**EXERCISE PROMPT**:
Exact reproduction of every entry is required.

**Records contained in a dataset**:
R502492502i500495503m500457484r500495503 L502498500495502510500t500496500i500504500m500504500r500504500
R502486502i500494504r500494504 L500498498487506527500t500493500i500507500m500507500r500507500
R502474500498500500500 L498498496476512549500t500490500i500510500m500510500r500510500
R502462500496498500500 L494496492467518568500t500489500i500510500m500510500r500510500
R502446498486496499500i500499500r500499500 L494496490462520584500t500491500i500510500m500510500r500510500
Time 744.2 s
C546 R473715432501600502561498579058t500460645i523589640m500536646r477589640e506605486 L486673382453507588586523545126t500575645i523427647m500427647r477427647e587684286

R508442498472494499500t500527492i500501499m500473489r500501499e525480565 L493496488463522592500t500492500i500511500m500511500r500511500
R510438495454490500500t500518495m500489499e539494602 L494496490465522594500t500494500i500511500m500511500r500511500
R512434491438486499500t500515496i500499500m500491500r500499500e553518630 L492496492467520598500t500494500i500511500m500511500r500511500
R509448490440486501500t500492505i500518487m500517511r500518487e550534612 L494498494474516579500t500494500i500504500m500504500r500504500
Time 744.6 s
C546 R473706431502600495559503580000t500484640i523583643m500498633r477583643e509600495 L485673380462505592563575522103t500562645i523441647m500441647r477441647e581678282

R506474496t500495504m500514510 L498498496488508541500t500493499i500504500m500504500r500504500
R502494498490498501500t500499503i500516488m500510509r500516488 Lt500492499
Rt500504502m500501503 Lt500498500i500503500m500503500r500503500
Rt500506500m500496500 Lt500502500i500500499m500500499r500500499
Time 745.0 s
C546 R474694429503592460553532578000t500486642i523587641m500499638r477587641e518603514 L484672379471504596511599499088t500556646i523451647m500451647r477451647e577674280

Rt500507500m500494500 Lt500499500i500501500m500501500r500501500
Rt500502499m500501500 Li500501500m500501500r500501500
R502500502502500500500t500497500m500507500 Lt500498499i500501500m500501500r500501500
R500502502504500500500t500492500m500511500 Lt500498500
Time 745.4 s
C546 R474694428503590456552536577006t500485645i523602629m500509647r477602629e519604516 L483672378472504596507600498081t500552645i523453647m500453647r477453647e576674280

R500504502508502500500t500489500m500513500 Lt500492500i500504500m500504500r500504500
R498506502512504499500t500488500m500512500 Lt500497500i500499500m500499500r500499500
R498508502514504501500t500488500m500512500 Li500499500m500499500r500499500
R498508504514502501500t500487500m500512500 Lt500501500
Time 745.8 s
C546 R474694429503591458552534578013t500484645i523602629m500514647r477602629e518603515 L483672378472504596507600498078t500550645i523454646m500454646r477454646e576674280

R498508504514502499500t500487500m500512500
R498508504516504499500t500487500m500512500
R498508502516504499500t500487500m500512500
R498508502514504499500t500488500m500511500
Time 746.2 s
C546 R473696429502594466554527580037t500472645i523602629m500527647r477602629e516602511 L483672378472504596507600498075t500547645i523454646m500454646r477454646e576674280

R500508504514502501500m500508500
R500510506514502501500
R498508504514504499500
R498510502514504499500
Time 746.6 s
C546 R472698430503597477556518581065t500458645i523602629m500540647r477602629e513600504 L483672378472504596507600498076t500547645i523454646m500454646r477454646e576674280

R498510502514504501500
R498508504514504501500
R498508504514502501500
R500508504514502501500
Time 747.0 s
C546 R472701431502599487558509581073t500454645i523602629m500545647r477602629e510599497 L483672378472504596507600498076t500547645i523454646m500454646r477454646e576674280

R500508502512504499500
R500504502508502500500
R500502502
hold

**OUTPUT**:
R502492502i500495503m500457484r500495503 L502498500495502510500t500496500i500504500m500504500r500504500
R502486502i500494504r500494504 L500498498487506527500t500493500i500507500m500507500r500507500
R502474500498500500500 L498498496476512549500t500490500i500510500m500510500r500510500
R502462500496498500500 L494496492467518568500t500489500i500510500m500510500r500510500
R502446498486496499500i500499500r500499500 L494496490462520584500t500491500i500510500m500510500r500510500
Time 744.2 s
C546 R473715432501600502561498579058t500460645i523589640m500536646r477589640e506605486 L486673382453507588586523545126t500575645i523427647m500427647r477427647e587684286

R508442498472494499500t500527492i500501499m500473489r500501499e525480565 L493496488463522592500t500492500i500511500m500511500r500511500
R510438495454490500500t500518495m500489499e539494602 L494496490465522594500t500494500i500511500m500511500r500511500
R512434491438486499500t500515496i500499500m500491500r500499500e553518630 L492496492467520598500t500494500i500511500m500511500r500511500
R509448490440486501500t500492505i500518487m500517511r500518487e550534612 L494498494474516579500t500494500i500504500m500504500r500504500
Time 744.6 s
C546 R473706431502600495559503580000t500484640i523583643m500498633r477583643e509600495 L485673380462505592563575522103t500562645i523441647m500441647r477441647e581678282

R506474496t500495504m500514510 L498498496488508541500t500493499i500504500m500504500r500504500
R502494498490498501500t500499503i500516488m500510509r500516488 Lt500492499
Rt500504502m500501503 Lt500498500i500503500m500503500r500503500
Rt500506500m500496500 Lt500502500i500500499m500500499r500500499
Time 745.0 s
C546 R474694429503592460553532578000t500486642i523587641m500499638r477587641e518603514 L484672379471504596511599499088t500556646i523451647m500451647r477451647e577674280

Rt500507500m500494500 Lt500499500i500501500m500501500r500501500
Rt500502499m500501500 Li500501500m500501500r500501500
R502500502502500500500t500497500m500507500 Lt500498499i500501500m500501500r500501500
R500502502504500500500t500492500m500511500 Lt500498500
Time 745.4 s
C546 R474694428503590456552536577006t500485645i523602629m500509647r477602629e519604516 L483672378472504596507600498081t500552645i523453647m500453647r477453647e576674280

R500504502508502500500t500489500m500513500 Lt500492500i500504500m500504500r500504500
R498506502512504499500t500488500m500512500 Lt500497500i500499500m500499500r500499500
R498508502514504501500t500488500m500512500 Li500499500m500499500r500499500
R498508504514502501500t500487500m500512500 Lt500501500
Time 745.8 s
C546 R474694429503591458552534578013t500484645i523602629m500514647r477602629e518603515 L483672378472504596507600498078t500550645i523454646m500454646r477454646e576674280

R498508504514502499500t500487500m500512500
R498508504516504499500t500487500m500512500
R498508502516504499500t500487500m500512500
R498508502514504499500t500488500m500511500
Time 746.2 s
C546 R473696429502594466554527580037t500472645i523602629m500527647r477602629e516602511 L483672378472504596507600498075t500547645i523454646m500454646r477454646e576674280

R500508504514502501500m500508500
R500510506514502501500
R498508504514504499500
R498510502514504499500
Time 746.6 s
C546 R472698430503597477556518581065t500458645i523602629m500540647r477602629e513600504 L483672378472504596507600498076t500547645i523454646m500454646r477454646e576674280

R498510502514504501500
R498508504514504501500
R498508504514502501500
R500508504514502501500
Time 747.0 s
C546 R472701431502599487558509581073t500454645i523602629m500545647r477602629e510599497 L483672378472504596507600498076t500547645i523454646m500454646r477454646e576674280

R500508502512504499500
R500504502508502500500
R500502502
hold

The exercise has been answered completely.